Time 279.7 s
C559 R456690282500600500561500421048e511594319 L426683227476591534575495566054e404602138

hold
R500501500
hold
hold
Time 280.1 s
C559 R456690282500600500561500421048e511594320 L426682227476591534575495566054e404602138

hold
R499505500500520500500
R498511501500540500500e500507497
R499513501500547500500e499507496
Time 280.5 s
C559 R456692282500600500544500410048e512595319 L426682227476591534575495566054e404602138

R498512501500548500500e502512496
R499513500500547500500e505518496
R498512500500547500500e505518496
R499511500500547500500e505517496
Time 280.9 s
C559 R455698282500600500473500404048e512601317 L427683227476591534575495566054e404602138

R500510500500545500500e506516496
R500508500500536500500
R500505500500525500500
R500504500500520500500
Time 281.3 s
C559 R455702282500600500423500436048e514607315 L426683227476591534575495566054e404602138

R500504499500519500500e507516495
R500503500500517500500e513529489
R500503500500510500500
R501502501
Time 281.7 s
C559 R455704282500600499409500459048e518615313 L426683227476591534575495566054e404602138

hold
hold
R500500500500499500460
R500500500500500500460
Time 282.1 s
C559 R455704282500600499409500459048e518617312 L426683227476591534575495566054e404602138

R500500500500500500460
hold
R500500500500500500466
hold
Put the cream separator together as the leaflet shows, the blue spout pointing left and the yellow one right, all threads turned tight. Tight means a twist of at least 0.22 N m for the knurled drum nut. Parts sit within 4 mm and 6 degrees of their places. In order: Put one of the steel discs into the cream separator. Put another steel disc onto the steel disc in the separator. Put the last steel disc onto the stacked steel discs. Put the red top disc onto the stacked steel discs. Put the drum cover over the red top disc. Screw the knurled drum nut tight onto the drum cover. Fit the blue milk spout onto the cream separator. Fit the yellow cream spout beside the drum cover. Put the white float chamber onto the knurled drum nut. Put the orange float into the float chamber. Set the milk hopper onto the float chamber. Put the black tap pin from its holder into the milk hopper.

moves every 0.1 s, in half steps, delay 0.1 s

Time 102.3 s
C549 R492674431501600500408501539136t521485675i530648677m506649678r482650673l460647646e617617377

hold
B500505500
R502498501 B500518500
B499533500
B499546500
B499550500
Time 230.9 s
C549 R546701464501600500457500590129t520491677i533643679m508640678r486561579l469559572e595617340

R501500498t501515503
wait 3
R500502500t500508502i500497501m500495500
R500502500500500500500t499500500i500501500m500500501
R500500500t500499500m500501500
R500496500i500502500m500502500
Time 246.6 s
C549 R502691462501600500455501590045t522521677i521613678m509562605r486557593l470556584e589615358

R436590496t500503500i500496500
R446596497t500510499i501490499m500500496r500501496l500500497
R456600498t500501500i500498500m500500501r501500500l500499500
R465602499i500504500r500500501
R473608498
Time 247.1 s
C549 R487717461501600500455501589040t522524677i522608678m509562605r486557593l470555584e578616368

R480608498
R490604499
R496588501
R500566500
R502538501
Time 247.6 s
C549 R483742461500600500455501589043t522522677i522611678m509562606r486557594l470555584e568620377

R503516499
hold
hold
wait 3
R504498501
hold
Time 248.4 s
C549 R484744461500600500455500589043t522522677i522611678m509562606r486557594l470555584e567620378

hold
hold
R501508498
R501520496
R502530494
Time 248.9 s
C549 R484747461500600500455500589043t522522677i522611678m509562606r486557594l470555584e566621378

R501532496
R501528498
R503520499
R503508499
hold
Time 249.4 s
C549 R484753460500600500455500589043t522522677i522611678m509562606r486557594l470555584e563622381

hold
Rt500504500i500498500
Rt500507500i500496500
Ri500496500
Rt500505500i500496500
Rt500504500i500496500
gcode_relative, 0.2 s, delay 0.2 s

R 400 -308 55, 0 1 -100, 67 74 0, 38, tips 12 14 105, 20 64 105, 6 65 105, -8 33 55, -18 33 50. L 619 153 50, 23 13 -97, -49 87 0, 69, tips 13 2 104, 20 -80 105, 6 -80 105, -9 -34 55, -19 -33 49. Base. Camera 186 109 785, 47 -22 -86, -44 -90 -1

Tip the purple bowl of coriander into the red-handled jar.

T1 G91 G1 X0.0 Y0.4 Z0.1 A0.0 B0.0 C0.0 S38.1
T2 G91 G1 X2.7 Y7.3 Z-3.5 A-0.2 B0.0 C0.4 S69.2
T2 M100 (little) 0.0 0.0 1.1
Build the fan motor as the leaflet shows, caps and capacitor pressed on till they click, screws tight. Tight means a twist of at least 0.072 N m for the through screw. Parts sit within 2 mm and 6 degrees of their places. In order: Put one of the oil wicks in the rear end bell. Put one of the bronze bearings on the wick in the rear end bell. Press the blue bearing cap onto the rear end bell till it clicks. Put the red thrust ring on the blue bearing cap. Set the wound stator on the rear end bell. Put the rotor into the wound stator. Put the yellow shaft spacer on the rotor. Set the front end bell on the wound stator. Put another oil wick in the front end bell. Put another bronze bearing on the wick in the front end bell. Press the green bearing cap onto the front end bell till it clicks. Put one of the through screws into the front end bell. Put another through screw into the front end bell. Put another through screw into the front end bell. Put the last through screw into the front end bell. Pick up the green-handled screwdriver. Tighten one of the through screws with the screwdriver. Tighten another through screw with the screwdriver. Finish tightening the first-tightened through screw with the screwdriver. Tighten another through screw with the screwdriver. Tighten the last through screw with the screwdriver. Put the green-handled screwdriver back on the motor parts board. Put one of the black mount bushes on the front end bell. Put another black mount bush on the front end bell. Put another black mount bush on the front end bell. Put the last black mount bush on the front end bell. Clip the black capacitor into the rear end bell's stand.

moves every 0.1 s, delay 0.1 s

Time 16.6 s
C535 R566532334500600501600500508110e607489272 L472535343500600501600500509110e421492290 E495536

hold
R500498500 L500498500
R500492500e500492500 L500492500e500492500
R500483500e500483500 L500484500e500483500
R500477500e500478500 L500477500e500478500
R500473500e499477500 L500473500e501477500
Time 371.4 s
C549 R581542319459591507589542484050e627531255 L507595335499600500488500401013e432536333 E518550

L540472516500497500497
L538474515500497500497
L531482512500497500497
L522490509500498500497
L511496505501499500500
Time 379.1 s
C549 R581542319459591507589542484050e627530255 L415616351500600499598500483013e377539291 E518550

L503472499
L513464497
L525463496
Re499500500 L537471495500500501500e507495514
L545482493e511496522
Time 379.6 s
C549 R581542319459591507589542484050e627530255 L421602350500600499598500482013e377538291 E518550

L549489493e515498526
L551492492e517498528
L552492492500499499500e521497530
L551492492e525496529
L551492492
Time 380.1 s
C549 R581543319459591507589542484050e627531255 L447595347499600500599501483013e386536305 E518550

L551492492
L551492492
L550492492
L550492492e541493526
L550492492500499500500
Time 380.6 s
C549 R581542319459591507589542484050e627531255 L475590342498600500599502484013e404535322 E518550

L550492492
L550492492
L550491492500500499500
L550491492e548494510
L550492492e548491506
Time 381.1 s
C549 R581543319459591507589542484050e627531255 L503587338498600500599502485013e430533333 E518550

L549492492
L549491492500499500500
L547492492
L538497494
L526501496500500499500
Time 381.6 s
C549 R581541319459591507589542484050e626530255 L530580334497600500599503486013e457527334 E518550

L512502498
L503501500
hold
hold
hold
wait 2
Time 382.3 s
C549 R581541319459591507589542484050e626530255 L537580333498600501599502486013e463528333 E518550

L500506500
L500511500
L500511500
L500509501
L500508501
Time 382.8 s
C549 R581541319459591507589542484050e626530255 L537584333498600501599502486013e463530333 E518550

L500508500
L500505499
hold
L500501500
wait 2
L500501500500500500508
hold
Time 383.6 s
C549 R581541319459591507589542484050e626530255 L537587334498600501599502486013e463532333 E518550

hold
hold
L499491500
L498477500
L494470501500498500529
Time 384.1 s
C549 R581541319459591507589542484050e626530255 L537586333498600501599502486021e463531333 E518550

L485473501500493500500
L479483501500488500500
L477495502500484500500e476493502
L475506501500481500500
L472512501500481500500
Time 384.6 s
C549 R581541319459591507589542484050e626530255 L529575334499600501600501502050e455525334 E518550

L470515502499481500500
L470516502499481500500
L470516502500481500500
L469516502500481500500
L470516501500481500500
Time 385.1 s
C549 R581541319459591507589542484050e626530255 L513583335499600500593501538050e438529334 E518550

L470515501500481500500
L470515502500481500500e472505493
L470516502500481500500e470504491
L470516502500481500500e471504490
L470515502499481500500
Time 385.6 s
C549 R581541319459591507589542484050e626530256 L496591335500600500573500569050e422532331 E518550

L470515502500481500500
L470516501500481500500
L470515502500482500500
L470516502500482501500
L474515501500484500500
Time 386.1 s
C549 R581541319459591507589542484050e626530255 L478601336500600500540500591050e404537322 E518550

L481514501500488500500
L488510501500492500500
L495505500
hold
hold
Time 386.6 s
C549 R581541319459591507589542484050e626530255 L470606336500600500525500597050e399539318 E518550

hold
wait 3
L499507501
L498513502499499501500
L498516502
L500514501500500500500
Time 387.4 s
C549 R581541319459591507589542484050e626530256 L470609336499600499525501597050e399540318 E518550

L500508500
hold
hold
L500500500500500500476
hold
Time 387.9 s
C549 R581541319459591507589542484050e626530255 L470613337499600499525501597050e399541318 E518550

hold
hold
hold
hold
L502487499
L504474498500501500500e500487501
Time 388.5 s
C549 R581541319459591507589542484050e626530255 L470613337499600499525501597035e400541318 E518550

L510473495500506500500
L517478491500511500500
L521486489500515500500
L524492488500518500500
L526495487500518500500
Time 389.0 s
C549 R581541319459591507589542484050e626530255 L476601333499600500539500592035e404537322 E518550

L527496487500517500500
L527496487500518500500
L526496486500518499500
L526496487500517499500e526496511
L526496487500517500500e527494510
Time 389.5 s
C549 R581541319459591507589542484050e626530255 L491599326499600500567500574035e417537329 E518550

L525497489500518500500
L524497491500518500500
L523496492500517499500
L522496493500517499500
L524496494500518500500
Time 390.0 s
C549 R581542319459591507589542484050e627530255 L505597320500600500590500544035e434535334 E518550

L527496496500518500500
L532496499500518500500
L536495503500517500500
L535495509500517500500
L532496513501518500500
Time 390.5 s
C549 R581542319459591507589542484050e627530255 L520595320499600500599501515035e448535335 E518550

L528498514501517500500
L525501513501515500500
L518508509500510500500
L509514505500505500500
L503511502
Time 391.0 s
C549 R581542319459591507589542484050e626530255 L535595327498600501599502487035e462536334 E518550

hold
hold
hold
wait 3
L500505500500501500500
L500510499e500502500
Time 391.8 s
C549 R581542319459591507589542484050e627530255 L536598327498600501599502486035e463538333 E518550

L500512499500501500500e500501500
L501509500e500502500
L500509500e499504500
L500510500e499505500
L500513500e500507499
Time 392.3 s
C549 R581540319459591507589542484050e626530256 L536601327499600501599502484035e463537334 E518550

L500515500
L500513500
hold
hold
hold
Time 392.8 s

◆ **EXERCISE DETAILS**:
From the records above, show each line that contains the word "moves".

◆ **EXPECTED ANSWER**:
moves every 0.1 s, in half steps, delay 0.1 s
moves every 0.1 s, delay 0.1 s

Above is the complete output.